PhotonicQRC is operated by a German-French consortium co-funded by the DFG and the ANR. The project links our group in Oldenburg with experimental partners at the TU Berlin, femto-ST (CNRS) and the ENS in Paris.

Quantum machine learning (QML) is becoming increasingly important, especially due to its applicability to NISQ technologies. In this project, we investigate the potential of QML algorithms that can be executed on available quantum computing hardware and compare their capabilities and performance with machine learning methods based on quantum artificial neural networks.

The project is funded by the Quantum Fellowship Programme by the DLR Quantum Computing Initiative and is being carried out in collaboration with Prof. Dr Meike List from the DLR Institute for Satellite Geodesy and Inertial Sensor Technology in Bremen.

Quantum Natural Language Processing (QNLP) leverages the properties of quantum systems to develop models for the processing of human natural languages.

Despite the rapid and powerful rise of intelligent natural language processing (NLP) applications, such as translators, text generators, etc, the methods used in these applications still face challenges in fully capturing the complexity of natural languages and reaching human-level capabilities, such as the diverse ways humans understand and use language. They still face the inability to understand complex linguistic contexts and perform difficult linguistic tasks (For text generation, these limitations are temporarily addressed by a technique known as prompt engineeringbut it is not highly efficient and is not considered a long-term solution). Another issue with intelligent text processing systems is time complexity, as these models are trained on massive text corpora, making the process highly time-consuming and computationally expensive.

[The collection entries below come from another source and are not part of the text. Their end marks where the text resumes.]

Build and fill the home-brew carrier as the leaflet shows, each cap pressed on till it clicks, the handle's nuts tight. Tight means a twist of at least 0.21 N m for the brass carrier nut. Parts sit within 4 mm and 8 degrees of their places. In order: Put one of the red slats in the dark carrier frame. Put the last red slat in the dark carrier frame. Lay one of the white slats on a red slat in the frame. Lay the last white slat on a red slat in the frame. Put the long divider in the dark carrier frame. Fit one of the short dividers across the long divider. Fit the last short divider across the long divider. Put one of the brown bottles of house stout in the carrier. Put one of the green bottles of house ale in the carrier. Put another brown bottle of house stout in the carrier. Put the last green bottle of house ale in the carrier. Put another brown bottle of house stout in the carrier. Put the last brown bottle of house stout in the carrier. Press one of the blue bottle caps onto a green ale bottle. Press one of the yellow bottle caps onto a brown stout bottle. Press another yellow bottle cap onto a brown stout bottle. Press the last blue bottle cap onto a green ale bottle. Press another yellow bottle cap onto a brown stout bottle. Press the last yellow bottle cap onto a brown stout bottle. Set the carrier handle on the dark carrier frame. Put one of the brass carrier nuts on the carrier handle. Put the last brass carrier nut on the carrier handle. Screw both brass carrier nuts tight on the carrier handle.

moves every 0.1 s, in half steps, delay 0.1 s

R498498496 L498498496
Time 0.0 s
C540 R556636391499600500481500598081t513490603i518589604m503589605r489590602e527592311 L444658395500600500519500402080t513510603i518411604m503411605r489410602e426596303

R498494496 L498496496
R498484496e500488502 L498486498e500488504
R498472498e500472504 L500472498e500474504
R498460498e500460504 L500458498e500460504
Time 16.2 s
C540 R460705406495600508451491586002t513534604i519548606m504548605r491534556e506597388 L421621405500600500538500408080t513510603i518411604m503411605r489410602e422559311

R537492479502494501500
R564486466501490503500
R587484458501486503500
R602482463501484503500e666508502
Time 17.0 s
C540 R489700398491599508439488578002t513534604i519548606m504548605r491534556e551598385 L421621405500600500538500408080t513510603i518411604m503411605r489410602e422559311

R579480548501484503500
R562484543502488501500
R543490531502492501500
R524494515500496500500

Our project on QNLP aims at developing, implementing, and benchmarking quantum models to address the aforementioned issues. By harnessing quantum superposition and entanglement, these models could be more innovative and effective for intelligent applications in natural language processing, potentially outperforming classical methods in understanding context and reducing computational overhead. The project is funded by the DAAD (German Academic Exchange Service).